Workshop tackles real poverty struggles

Traverse City poverty workshop participant: "We were stressed and frustrated and it was only one hour, a simulation"

By Carol South
Herald contributing writer

Discouragement…despair…shame…guilt…fear.

These were some of the overwhelming feelings from living in poverty experienced by 58 people Thursday during a Poverty Simulation workshop. Sponsored by the Traverse Bay Poverty Reduction Initiative's Social Attitudes group, the event was held at the Bayview Wesleyan Church.

Assigned identities and divided into families, participants spent a "month” in poverty — really four weeks of 10 minutes each. In that time, they had to manage their lives as either an adult, child or senior citizen.

Most identities included barriers to their effectiveness, from poor schooling, hunger, crime and drugs for youth to illness, unemployment, single parenthood, wayward children and managing too many bills on too little money for adults. Senior citizens grappled with barriers to transportation, disabilities, accessing resources, crime and low income.

The participants had to complete assigned tasks that went with their character, including the daily chores of life: buying food, going to school, paying bills and getting around town using complicated or scarce transportation vouchers.

Compounding these activities were visits typical to a life below the poverty line: the welfare office, a pawn shop for cash, the community food pantry, the employment office and a check cashing service. Not to mention pleading for help from utility companies or with the bank for patience when money was short. Many had to choose between paying bills and eating, sometimes because there was not enough time to accomplish both.

Each business or agency in "town” had lines, other frustrated people and, acting out their own assigned roles, cranky or disdainful workers who did not always help.

"We were stressed and frustrated and it was only one hour, a simulation,” said J. R. Duval, an eighth grade student from Leeland Schools. "It's hard to think about people who are living like this.”

Duval was one of four eighth grade boys who participated in the seminar, brought along by his mother, Barb, who works with the Michigan State University Extension in Leelanau County. Staff for regional Extension offices presented the workshop.

For the students, two of whom portrayed an elderly couple while the others played delinquent younger children, the workshop hammered home real-life lessons.

"It's really stressful to be poor and homeless and struggling to pay to get by,” said Paul Bardenhagen, whose character stole a gun and robbed a bank with his buddy.

Throughout the exercise, it became apparent that the cards were stacked against the characters ever managing to transcend or even survive their poverty.

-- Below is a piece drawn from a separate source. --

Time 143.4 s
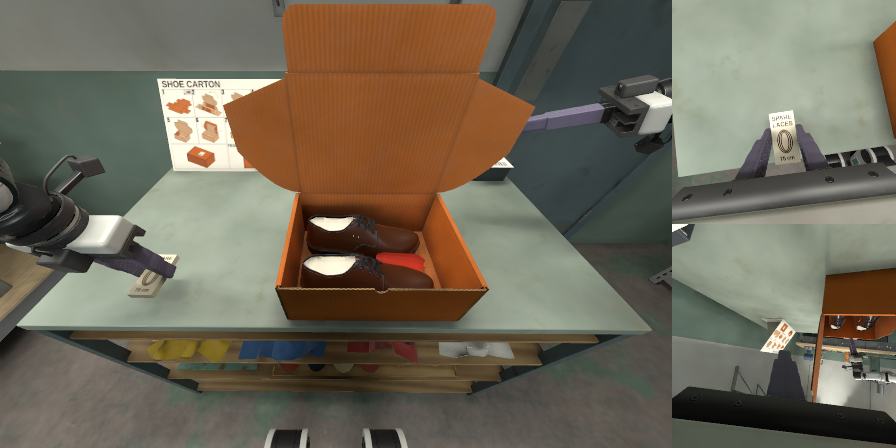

"Of 23 families, 7 were on their way to foreclosure and homelessness,” summarized Ginny Girard, a family nutrition program assistant with the Grand Traverse County MSU extension who played the Food-a-Rama grocery store.

"Of 23 families, only four the first week came for food and six the second week,” she added. "They waited until the end of the month so there's no planning for a week at a time, not dividing up either their food stamps or their budget.”

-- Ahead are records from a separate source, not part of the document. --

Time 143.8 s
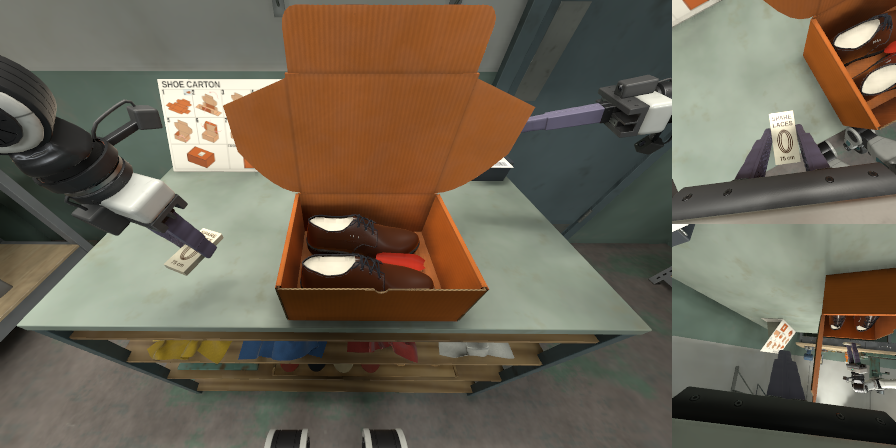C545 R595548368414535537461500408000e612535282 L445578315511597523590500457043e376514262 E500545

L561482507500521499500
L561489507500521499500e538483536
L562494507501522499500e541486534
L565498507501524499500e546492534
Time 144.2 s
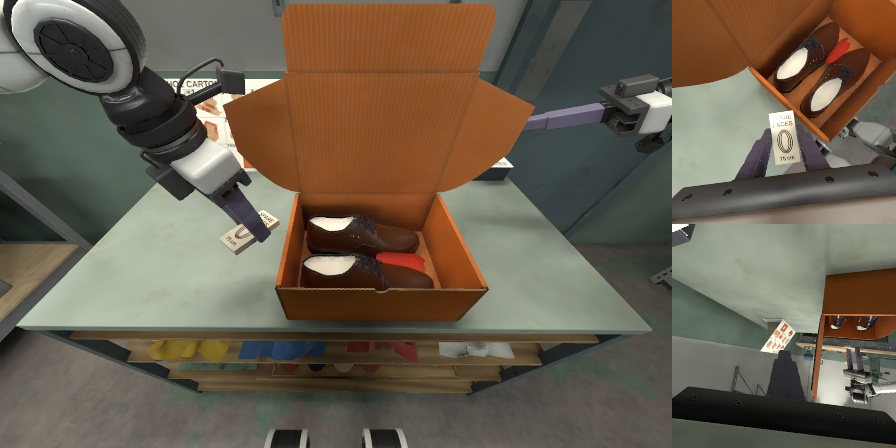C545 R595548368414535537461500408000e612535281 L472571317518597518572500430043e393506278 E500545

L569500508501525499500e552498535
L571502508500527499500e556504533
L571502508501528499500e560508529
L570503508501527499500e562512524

Many times the choice to wait in one line meant other needs went unfulfilled, mimicking real-life trade-offs of time and resources.

"Others who had nothing didn't come to me, they were sitting in the welfare line or looking for a job,” said MarySue Feldman, the volunteer coordinator at the Disability Network who ran the Life's Fare Community Food Pantry. "It was kind of harder to give away stuff than I expected, I still had funds available.”

Some participants found that their character gave up after so many obstacles and lived into the behaviors other people expected of them.

"I recognized how quickly I was frustrated,” said Mary Van Valin of Traverse City. "There was a sense that the system is not treating me well, why should I follow any rule.”